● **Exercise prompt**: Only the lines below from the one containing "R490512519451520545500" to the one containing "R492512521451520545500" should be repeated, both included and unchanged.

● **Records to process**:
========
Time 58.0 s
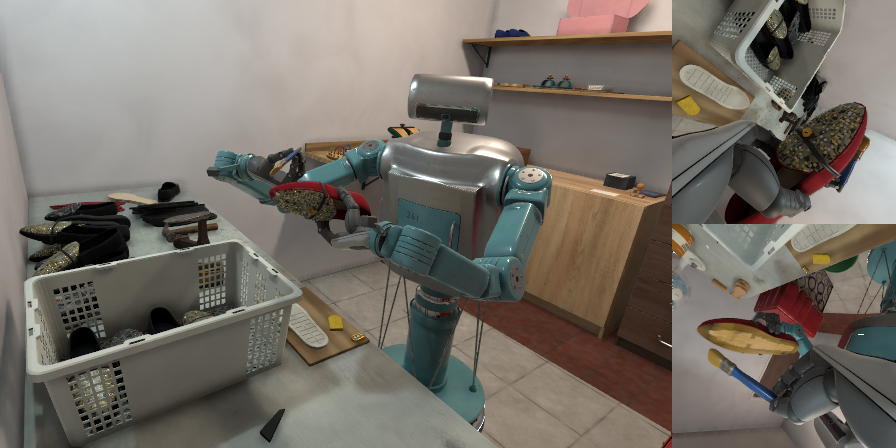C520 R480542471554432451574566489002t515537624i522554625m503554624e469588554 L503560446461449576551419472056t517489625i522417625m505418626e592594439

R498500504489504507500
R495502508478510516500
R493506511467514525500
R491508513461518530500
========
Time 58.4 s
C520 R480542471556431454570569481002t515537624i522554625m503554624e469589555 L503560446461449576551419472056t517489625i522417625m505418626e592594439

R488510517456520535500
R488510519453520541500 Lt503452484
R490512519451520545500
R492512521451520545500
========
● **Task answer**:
R490512519451520545500
R492512521451520545500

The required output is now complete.